Vai al contenuto

C’era, nell’aria, una voglia incredibile di lasciare il segno. Di tornare, in modo anche un po’ prepotente, nella storia del calcio italiano.

Mai come agli inizi degli anni Novanta, Cagliari sembrava di nuovo un’isola felice: l’entusiasmo l’aveva riportato Carletto Mazzone, che non era uomo di mare ma è sempre stato uomo e basta, nei modi e negli approcci, tra bastoni e carote. Aveva trovato un sostegno perfetto da un popolo che solo all’apparenza sembrava brusco e chiuso, proprio come lui. E che proprio come lui dentro sapeva rivelarsi gioioso e scanzonato.

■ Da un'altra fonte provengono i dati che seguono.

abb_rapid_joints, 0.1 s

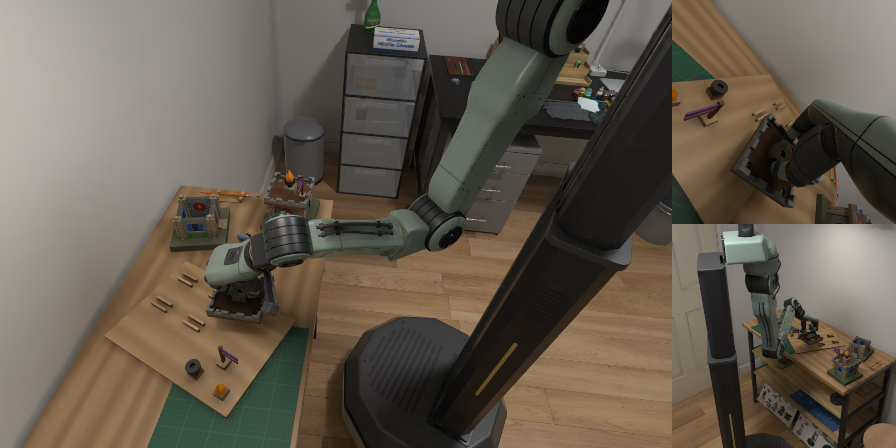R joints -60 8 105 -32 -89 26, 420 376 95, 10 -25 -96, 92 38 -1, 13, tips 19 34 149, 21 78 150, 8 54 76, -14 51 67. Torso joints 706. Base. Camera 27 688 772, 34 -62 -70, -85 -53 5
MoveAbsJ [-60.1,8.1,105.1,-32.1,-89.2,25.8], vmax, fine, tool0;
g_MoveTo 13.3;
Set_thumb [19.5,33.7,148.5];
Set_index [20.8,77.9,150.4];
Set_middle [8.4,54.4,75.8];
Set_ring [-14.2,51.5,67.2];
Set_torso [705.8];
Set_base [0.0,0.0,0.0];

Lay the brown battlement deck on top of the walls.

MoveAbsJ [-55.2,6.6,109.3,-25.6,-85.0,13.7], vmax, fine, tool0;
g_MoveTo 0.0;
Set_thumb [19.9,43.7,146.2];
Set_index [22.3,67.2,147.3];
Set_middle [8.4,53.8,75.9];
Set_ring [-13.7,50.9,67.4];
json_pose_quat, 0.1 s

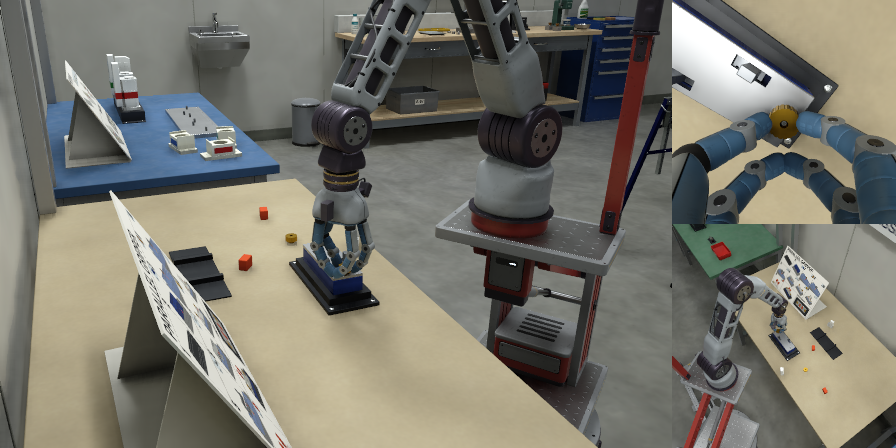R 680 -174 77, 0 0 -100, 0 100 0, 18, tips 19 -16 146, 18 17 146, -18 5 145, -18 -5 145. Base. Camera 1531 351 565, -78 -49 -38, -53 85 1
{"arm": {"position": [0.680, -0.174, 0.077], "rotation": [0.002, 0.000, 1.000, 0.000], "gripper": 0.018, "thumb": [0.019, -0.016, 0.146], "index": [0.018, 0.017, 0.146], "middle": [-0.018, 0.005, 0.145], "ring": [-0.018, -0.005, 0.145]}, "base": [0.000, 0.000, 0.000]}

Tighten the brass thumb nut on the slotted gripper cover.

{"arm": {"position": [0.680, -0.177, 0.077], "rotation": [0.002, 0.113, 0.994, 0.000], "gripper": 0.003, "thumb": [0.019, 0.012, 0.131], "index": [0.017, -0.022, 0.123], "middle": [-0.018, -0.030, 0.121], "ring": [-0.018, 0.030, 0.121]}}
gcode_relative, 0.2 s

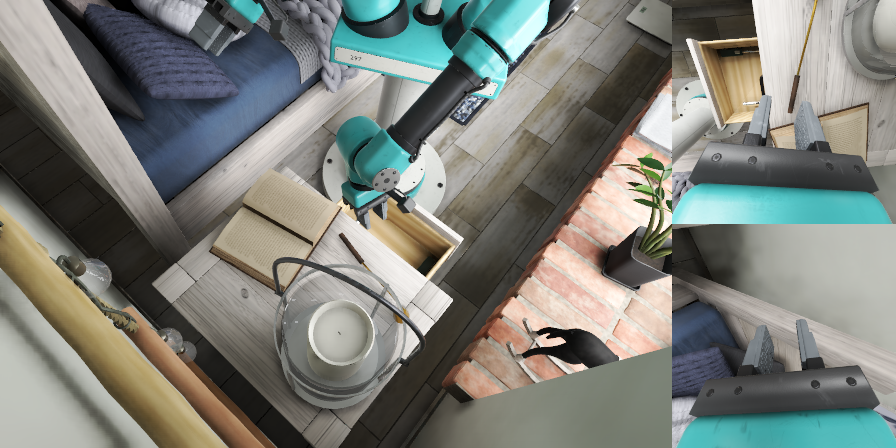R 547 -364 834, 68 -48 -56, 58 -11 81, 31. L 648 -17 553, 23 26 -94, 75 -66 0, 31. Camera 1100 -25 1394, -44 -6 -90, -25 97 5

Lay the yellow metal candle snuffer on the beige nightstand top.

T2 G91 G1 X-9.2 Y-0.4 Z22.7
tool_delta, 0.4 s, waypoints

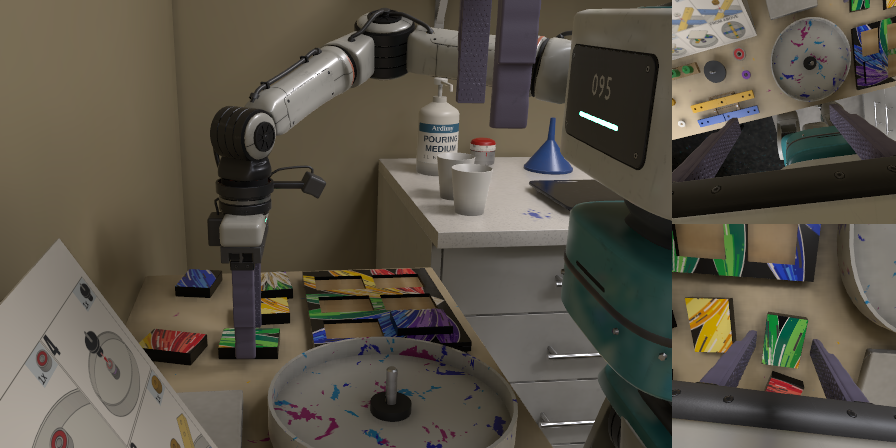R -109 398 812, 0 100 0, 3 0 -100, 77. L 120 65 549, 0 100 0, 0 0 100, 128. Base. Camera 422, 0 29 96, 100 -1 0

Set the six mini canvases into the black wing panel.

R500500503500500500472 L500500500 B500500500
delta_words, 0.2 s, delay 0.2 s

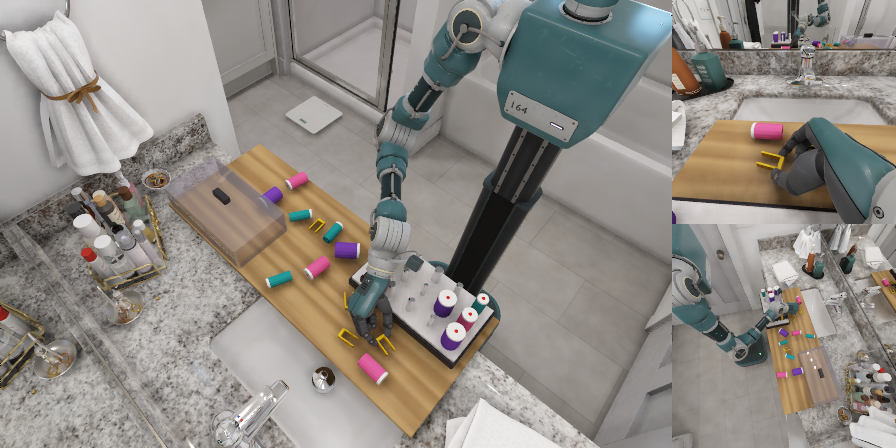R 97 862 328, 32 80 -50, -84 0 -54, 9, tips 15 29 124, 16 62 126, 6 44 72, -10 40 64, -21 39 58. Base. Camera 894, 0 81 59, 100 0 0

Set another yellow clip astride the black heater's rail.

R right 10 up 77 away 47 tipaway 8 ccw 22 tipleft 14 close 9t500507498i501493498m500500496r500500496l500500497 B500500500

Solo il richiamo di casa poteva essere più forte di quello delle sirene e del mare sardo. A fine stagione, dopo una storica e meritata qualificazione in Coppa Uefa, la Roma decide di convocare Mazzone: ovviamente, la passione gli impose l’addio. E Cellino lo abbracciò come andasse via un fratello. Allo stesso tempo imponendosi il regime di Gigi Radice come condizione necessaria per fare la storia.

Il Sergente di Ferro

Ora: come si fa a spiegarlo, Gigi Radice? Un brianzolo con quarant’anni di calcio ad alti livelli sulle spalle, che arriva in un cumulo di adrenalina e prova a stigmatizzarla come può. Banalmente, a dare ordine, a infondere una ricerca – quasi scellerata – di disciplina e pacatezza. Radice era un comandante, che se non avesse fatto il calciatore sarebbe stato probabilmente capitano o generale di qualsivoglia forza armata. Vigeva l’ordine, nel suo spogliatoio; amava comandare su tutto e tutti, come uomo d’altri tempi.

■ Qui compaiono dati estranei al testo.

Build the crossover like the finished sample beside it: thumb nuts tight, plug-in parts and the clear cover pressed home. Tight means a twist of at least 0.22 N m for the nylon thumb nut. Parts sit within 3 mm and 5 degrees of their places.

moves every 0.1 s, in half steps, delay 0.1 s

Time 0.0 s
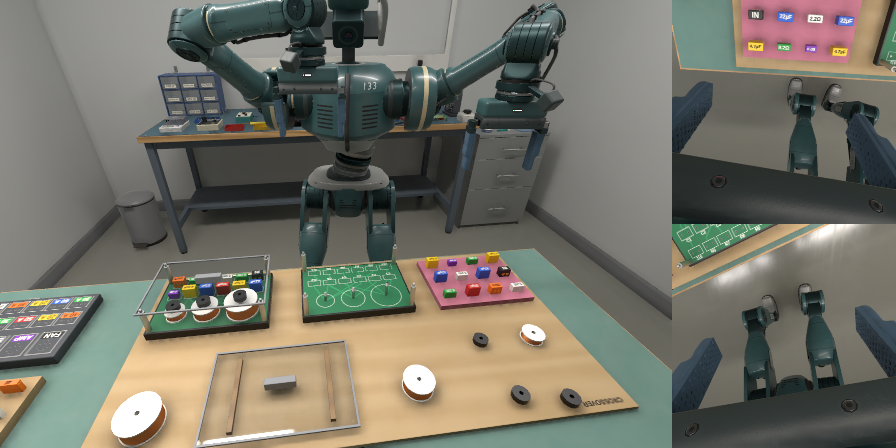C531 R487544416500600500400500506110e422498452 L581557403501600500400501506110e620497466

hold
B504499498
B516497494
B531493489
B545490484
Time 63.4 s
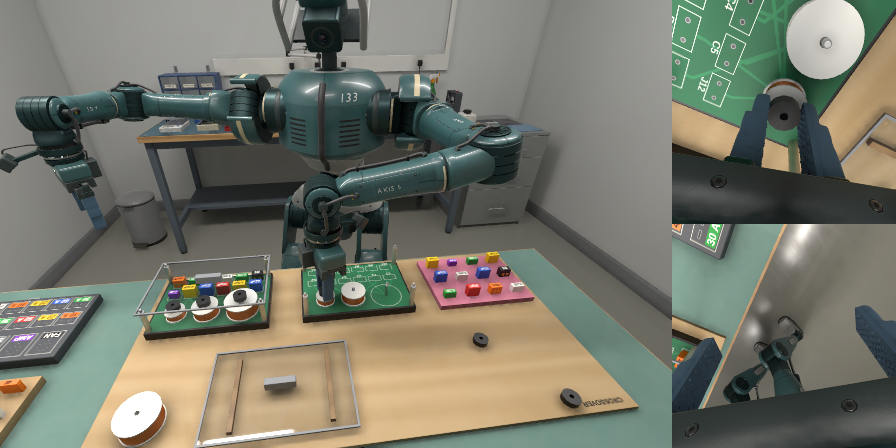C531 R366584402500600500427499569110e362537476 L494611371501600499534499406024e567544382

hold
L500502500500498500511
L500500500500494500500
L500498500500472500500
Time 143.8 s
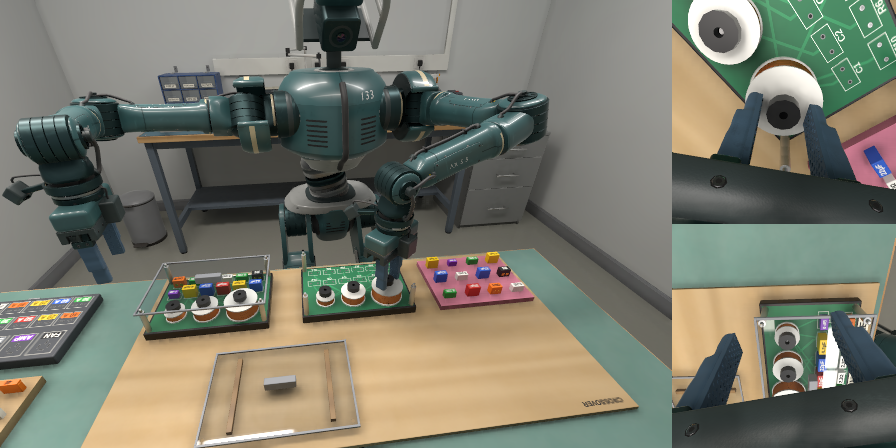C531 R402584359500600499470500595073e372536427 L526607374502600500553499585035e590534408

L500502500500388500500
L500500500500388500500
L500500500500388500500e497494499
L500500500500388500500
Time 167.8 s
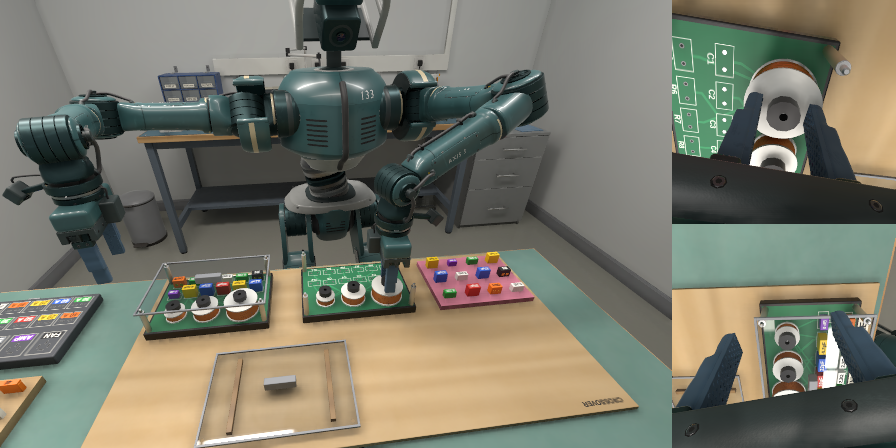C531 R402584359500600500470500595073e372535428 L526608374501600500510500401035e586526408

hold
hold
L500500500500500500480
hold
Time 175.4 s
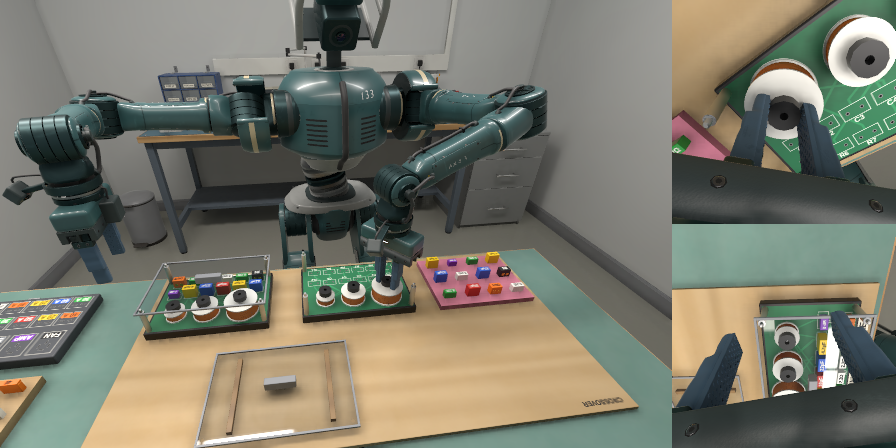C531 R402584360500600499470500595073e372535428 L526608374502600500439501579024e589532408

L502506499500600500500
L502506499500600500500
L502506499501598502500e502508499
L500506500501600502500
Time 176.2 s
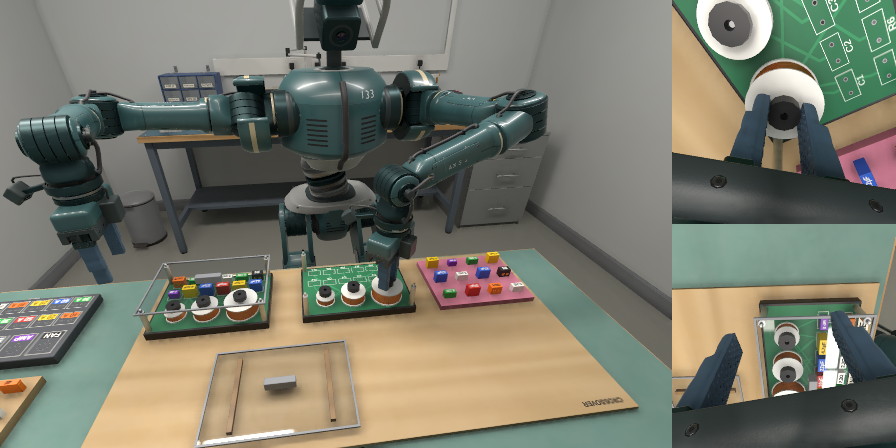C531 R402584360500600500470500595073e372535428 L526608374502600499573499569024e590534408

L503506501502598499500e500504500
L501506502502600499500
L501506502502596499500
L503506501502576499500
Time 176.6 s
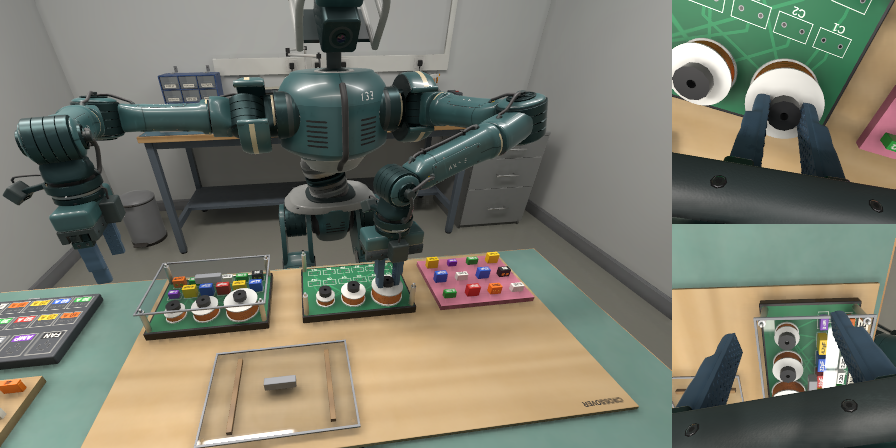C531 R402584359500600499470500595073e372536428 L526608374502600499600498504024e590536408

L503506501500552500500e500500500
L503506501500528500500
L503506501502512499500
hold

Ne convenne che il rapporto con Cellino fu subito complicato. Alla prima giornata, ecco la brutta sconfitta con l’Atalanta e l’immediato esonero: al suo posto c’è Bruno Giorgi. Pronto a dividersi il triplo impegno, ma soprattutto ad accontentare le bizze dell’imprenditore oggi patron del Brescia. Senza badare al sottile, ma esclusivamente alla sostanza, Giorgi inventò subito un nuovo Cagliari per affrontare la Dinamo Bucarest. All’andata è quasi un tonfo: 3-2 per i rumeni. Al ritorno, risultato ribaltato con i gol di Matteoli e Oliveira.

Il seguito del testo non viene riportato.